RifR mutations occur at relatively high frequencies in other bacteria, and the mutations map to the same central region of rpoB gene as observed in M. tuberculosis. Early studies in E. coli analyzed 42 RifR mutants, and 35 had single mutations in the rpoB gene; the others had multiple mutations.11 The 35 single mutations mapped to 17 alleles in 14 codons. Two were in-frame deletions, one was an in-frame insertion and the others were base-pair substitutions. More recently, Garibyan et al.12 have identified 69 different base-pair substitutions among E. coli RifR mutants that map to 37 base pairs located in 24 codons of the rpoB gene. All six types of base-pair substitutions (that is, GC to AT and AT to GC transitions; and GC to CG, GC to TA, AT to CG and AT to TA transversions) were observed. This observation indicated that the rpoB/RifR system can provide a simple and reliable method to study spontaneous and induced mutational mechanisms in E. coli and possibly other bacteria.

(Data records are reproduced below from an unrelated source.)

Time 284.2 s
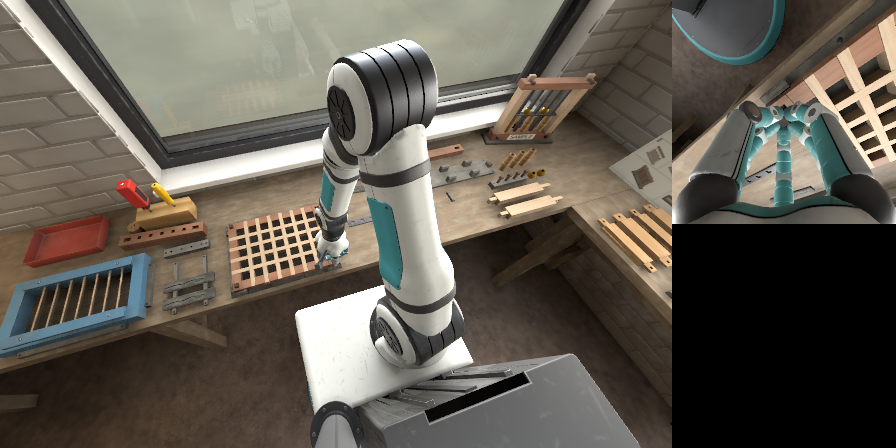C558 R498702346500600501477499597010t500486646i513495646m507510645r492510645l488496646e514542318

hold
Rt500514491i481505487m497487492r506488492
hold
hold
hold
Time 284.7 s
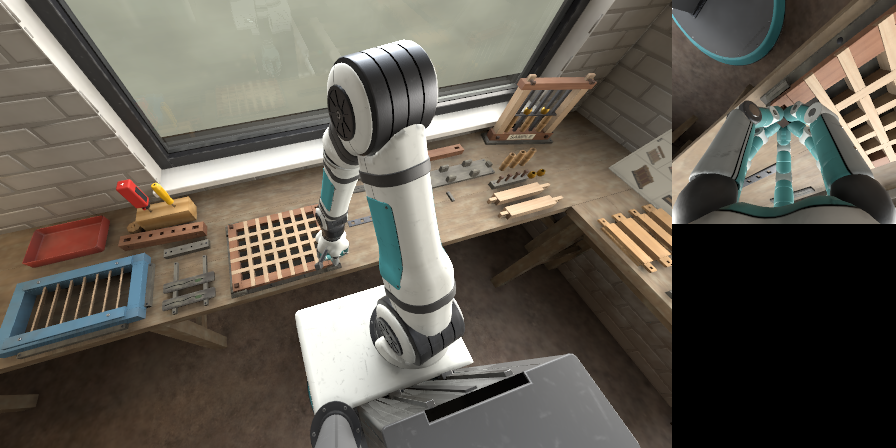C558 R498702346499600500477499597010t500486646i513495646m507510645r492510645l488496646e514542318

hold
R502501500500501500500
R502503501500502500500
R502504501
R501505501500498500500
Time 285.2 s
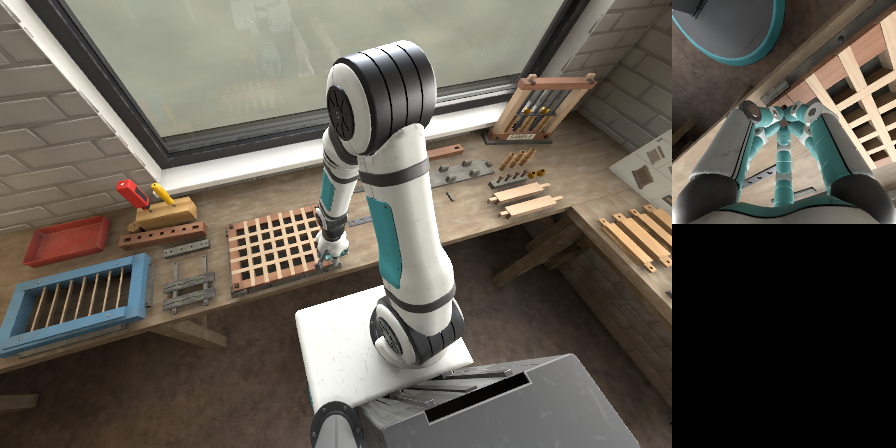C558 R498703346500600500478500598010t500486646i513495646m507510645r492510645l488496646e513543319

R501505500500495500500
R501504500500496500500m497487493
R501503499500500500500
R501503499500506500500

Recently, Ochi and colleagues13, 14, 15, 17 have been studying the effects of rpoB mutations on secondary metabolite yields in actinomycetes. They observed that certain RifR mutations mapping to rpoB are associated with enhanced production of secondary metabolites or activation of cryptic secondary metabolite biosynthetic gene clusters. Ochi and colleagues17, 18 have also isolated many StrR-resistant actinomycetes that map to the rpsL gene, and have shown that certain StrR mutations are associated with improved secondary metabolite production. Thus spontaneous mutations to RifR and StrR have important applications for strain improvement and for the discovery of novel secondary metabolites by genome mining.17, 18, 19
In this report, I summarize what is known about the distribution of mutable sites in the rpoB, rpsL and rpsE genes, and how this information can be used to monitor mutagenic mechanisms and mutagen potency for actinomycete strain improvement. The current information indicates that induction of RifR mutations in the rpoB gene offers a robust method to monitor mutagenesis, thus emphasizing an important nonclinical aspect of the discoveries of rifamycin and RifR.
Experimental procedures
Nucleotide and protein searches
Nucleotide and protein searches were carried out by BLASTn and BLASTp (http://blast.ncbi.nlm.nih.gov/Blast.cgi).20 Codon and amino-acid usage patterns for Streptomyces avermitilis and E. coli were determined by using the website: http://wishart.biology.ualberta.ca/BacMap.
Results
Early studies on mutagenesis at Eli Lilly and Company
Studies on mutagenic mechanisms and mutagen potency at Eli Lilly and Company in the late 1970s and early 1980s indicated that mutation induction in the tylosin-producing S. fradiae could be monitored by measuring the frequencies of StrR, RifR and SpcR mutants among survivors of chemical or UV light mutagenesis.5, 6, 7 After treatment with the most potent mutagen, MNNG, under conditions yielding ∼10% surviving fractions, the relative frequencies for StrR, RifR and SpcR were approximately 10−6, 10−5 and 10−4. The RifR and SpcR frequencies were increased by about 10-fold by mutagenizing in the presence of chloramphenicol, which blocked the expression of an adaptive response.7 As mutation to SpcR offered the largest dynamic range to test mutagen potency, it was chosen to rank mutagenic agents, and to validate the reproducibility and robustness of mutagenic protocols for strain improvement.21, 22
In the early 1970s, little was known about the targets for such mutations, let alone the numbers and variety of mutable sites. In addition, little was known about the fundamental mechanisms of mutagenesis in actinomycetes. The state of the art on mutagenic mechanisms in the mid-1970s was reviewed by Drake and Baltz,23 and a classic paper on mutagenic mechanisms focused on reversion of amber and ochre mutations in the lacI gene of E. coli was published in 1977.24 The choice of mutagens explored at Lilly was heavily influenced by these publications, but we did not have a system to measure mutagen-induced base- pair substitution specificities. However, we developed a model for optimum mutagenesis by applying Poisson statistics and correlated the frequencies of SpcR and RifR mutations with optimum frequencies of positive yield mutations while minimizing negative mutations.21 In this way, we could monitor the effectiveness and robustness of the mutagenesis protocols by measuring the frequencies of SpcR and/or RifR as surrogate markers prior to submitting mutagenized cell populations for high-throughput fermentation screening.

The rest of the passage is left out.